The Dangote Group has experienced a decline in its stock prices, with its sugar and food subsidiaries facing significant challenges. The decline in stock prices for Dangote Sugar Refinery and NASCON Allied Industries is primarily attributed to foreign exchange losses and the rejection of a proposed merger by the Securities and Exchange Commission.
Analysts blamed the escalating inflation and unstable exchange rate for worsening the companies’ predicament. The rising cost of imported raw materials due to currency depreciation has significantly squeezed profit margins.
Dangote Sugar Refinery’s stock price plummeted by 18.67%, dropping from N45.00 to N36.60 from May to August 2024. This decline was driven by disruptions in the supply chain and volatile sugar prices, which adversely impacted the company’s financial performance.
During the same period, NASCON Allied Industries also experienced a downturn in its stock price, falling by 12.57% from N37.00 to N32.45. In contrast, Dangote Cement achieved a remarkable 41% growth in its share price, rising from N419 in May and reaching N591 by early August.
In a statement dated April and signed by the company secretary of NASCON, Adedayo Samuel, it was stated that the proposed merger with Dangote Sugar Refinery Plc and Dangote Rice Limited has been suspended.
He added that this decision, initially announced on August 30, 2023, will not proceed following the comments and recommendations from the Securities and Exchange Commission, which highlighted concerns regarding the current non-operational status of Dangote Rice Limited. NASCON expressed gratitude to its stakeholders for their continued support.
“NASCON Allied Industries Plc. (“NASCON”) at this moment notifies the Nigerian Exchange Limited and the investing public that, further to its announcement of August 30, 2023, in respect of the proposed merger of Dangote Sugar Refinery Plc, NASCON, and Dangote Rice Limited, a decision has been taken to suspend the said merger at this time.
“The suspension is due to the comments and recommendations of the Securities and Exchange Commission centered around the current non-operational status of Dangote Rice Limited. NASCON wishes to express its appreciation to all its stakeholders and will keep the public informed of any developments as they arise.”
A shareholders’ advocacy group leader, Bisi Bakare, stated that while Dangote Group’s subsidiaries have faced declines, they are actively seeking growth opportunities and resilience.
“I do not think the refinery is playing any role in it. It has to do with similar challenges facing the manufacturing sector.
One of the challenges is the effect of foreign exchange losses, which arose as a result of the continuous depreciation of the naira.
“Also, inflationary pressures, which arose as a result of a continuous increase in inflation, led to a high interest rate on borrowing, which has an untold effect on finance costs and the bottom line. Also, the high cost of raw materials imported and the high cost of energy. All these factors continue to impact the manufacturing sector, of which Dangote Cement isn’t an exception,” she said.

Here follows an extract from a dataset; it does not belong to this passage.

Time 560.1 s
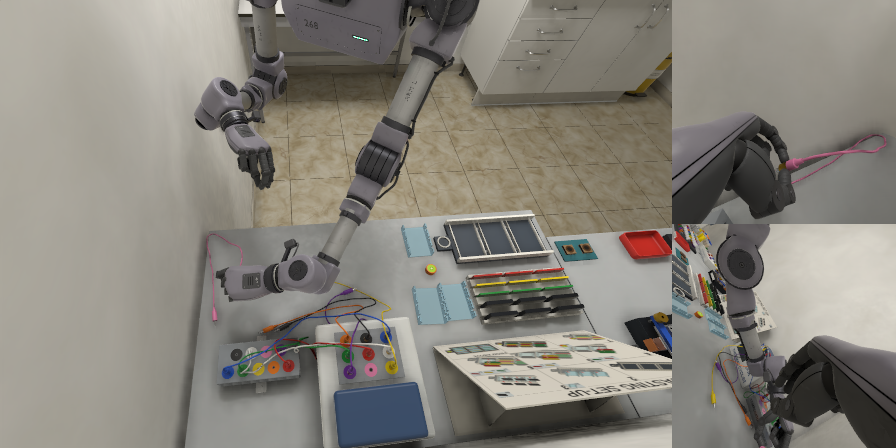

A financial analyst, Ariyo Olugbosun, attributed the decline to the Securities and Exchange Commission’s denial of a proposed merger involving Dangote Sugar, NASCON, and Dangote Rice Limited. Olugbosun argued that the regulatory decision led to a loss of investor interest, exacerbating the stock price fluctuations.
“While FX losses are a concern, the SEC’s decision on the merger has been a major driver behind the fluctuating stock prices. The SEC decision is best known to them, but I think it would have helped Dangote make more profit,” Olugbosun explained.
In response to concerns about the price of Dangote Cement, the President of the Progressives Shareholders Association of Nigeria, Boniface Okezie, emphasized that the fluctuations were largely driven by market forces, adding that this perspective underscores the broader trends affecting the entire sector, not just individual players.
“The trend is not unique to Dangote Cement alone. If you look at other companies in the cement industry, like BUA Cement and Lafarge, you’ll see similar patterns. Despite the challenges, Dangote Cement remains higher in value compared to its peers, with BUA Cement following closely.”
Regarding Dangote’s much-anticipated refinery project, Boniface noted that its performance cannot be assessed at this time as it is not yet a publicly quoted company, emphasizing the need for swift action to prevent further damage to the oil and gas industry.
“The refinery isn’t fully operational, and until it is, we can’t gauge its market strength,” Boniface explained. They blamed ongoing challenges with the NNPC and other regulatory agencies for hindering progress. “Nigeria stands to lose if the regulatory relationships aren’t quickly resolved.”
Boniface expressed worry that the ongoing issues could scare away foreign investors from engaging with Nigeria. “A lot of investors might shy away from doing business here”.
He urged for a swift resolution to maintain Nigeria’s attractiveness to international investors, stating, “We urge him not to lose faith in the Nigerian economy. Though the journey might not be easy, his massive investments will yield benefits once the challenges are resolved. It’s a long-term investment, and he won’t reap the rewards immediately, but he will in time,” Boniface added.